Por outro lado, a quebra do protocolo de “dupla checagem” é apontada como uma falha sistêmica grave que contribuiu decisivamente para a tragédia.
Desdobramento Judicial Caso
Com a revogação do Habeas Corpus, a defesa da médica Juliana Brasil terá que traçar novas estratégias para evitar uma possível prisão preventiva imediata.
O Ministério Público do Amazonas acompanha o inquérito de perto e deve oferecer a denúncia assim que a polícia concluir o relatório final.
A sociedade manauara exige uma resposta rápida, visto que casos de erro médico muitas vezes se arrastam por anos sem punição efetiva dos culpados.
O Conselho Regional de Medicina do Amazonas (Cremam) abriu um processo ético sigiloso para apurar a conduta profissional da médica envolvida no caso.
Simultaneamente, o Conselho Regional de Enfermagem (Coren-AM) também investiga a atuação da técnica, tendo suspendido seu registro profissional preventivamente para proteger a sociedade.
O Hospital Santa Júlia, um dos mais tradicionais de Manaus, enfrenta uma crise de imagem sem precedentes e promete colaborar irrestritamente com as autoridades.
A instituição afirmou que revisou seus protocolos internos de segurança do paciente para evitar que novas tragédias como essa voltem a acontecer.

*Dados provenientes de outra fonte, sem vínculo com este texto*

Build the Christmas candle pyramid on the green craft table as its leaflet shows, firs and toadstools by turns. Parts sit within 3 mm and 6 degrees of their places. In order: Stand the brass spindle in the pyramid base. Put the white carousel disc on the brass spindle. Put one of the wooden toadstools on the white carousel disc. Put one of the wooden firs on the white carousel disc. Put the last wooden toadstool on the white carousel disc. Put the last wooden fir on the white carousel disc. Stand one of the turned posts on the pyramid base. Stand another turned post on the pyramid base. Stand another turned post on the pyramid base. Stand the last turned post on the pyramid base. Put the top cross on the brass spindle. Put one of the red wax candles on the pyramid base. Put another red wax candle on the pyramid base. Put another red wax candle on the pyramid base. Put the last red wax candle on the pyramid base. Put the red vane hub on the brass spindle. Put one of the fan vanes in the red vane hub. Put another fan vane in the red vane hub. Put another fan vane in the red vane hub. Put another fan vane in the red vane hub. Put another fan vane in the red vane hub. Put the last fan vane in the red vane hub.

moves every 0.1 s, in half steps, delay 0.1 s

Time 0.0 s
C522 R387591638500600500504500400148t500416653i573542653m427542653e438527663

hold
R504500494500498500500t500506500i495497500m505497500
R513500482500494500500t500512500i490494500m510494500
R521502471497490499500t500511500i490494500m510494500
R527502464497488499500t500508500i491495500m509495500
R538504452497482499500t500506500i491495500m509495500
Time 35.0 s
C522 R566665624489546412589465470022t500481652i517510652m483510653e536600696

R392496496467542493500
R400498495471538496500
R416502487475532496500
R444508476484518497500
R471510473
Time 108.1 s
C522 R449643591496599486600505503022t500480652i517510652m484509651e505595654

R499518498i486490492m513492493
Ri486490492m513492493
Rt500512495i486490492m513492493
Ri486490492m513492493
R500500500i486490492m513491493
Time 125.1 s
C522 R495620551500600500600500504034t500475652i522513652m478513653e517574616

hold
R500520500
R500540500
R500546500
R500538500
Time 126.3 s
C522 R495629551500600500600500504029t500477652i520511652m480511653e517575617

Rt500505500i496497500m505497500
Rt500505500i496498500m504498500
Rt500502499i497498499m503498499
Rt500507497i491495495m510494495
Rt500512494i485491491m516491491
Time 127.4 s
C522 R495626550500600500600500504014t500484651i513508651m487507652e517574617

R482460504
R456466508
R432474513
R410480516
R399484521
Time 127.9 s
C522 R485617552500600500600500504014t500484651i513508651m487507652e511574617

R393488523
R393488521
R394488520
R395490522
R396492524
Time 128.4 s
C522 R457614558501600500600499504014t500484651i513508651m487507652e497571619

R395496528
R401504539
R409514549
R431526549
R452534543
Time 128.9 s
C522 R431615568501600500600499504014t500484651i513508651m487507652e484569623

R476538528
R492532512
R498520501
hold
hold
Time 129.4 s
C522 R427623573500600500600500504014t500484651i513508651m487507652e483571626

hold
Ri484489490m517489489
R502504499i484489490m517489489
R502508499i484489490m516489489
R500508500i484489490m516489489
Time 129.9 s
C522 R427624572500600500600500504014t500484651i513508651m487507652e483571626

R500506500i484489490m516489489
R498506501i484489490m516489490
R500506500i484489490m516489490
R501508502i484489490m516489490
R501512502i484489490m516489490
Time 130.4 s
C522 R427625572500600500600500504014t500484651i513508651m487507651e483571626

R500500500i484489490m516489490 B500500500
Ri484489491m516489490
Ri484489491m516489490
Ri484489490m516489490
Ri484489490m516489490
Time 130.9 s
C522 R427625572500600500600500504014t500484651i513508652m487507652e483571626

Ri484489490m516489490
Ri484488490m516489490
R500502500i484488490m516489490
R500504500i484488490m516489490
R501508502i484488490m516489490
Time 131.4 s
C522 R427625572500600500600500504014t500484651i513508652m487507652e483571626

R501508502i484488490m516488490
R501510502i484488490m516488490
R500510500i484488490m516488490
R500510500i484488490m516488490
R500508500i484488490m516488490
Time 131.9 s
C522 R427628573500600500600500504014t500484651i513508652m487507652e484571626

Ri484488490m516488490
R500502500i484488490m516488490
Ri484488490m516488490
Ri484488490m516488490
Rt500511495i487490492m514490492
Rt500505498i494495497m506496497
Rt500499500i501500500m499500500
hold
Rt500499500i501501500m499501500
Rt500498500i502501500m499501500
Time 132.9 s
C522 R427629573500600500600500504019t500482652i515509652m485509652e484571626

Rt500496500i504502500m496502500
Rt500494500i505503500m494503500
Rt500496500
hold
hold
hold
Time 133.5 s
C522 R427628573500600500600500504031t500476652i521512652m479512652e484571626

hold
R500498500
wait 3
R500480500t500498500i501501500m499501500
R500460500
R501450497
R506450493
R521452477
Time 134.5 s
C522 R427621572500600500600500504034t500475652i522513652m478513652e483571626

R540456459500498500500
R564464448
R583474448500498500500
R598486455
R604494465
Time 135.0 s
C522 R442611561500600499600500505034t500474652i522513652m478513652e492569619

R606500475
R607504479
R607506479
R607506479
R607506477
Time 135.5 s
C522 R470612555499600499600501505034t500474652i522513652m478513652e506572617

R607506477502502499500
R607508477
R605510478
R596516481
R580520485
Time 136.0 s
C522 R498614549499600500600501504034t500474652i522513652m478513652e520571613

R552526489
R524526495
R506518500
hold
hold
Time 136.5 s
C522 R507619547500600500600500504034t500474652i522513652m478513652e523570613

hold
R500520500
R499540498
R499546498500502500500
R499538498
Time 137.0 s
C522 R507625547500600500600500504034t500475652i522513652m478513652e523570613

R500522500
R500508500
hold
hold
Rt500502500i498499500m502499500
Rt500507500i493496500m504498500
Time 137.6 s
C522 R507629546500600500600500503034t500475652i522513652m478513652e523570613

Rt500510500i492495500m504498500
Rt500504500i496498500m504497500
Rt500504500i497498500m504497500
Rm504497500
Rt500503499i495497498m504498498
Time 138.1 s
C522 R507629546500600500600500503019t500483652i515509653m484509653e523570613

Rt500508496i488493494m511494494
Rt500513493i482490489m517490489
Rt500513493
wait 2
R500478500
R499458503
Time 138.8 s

Para a família de Benício, nenhuma punição trará o menino de volta, mas a justiça serve como um alento e um legado necessário.
O caso levantou um debate nacional sobre a qualidade do ensino médico e a sobrecarga de trabalho dos profissionais de saúde no Brasil.
Além disso, a discussão sobre a responsabilidade hierárquica entre médicos e enfermeiros ganhou novos contornos jurídicos com as decisões recentes do tribunal amazonense.
A expectativa agora gira em torno dos próximos passos do delegado Marcelo Martins, que pode indiciar as profissionais por homicídio com dolo eventual.
Se condenadas, as penas podem ser severas, refletindo a gravidade de uma vida interrompida precocemente por uma sucessão de falhas humanas evitáveis.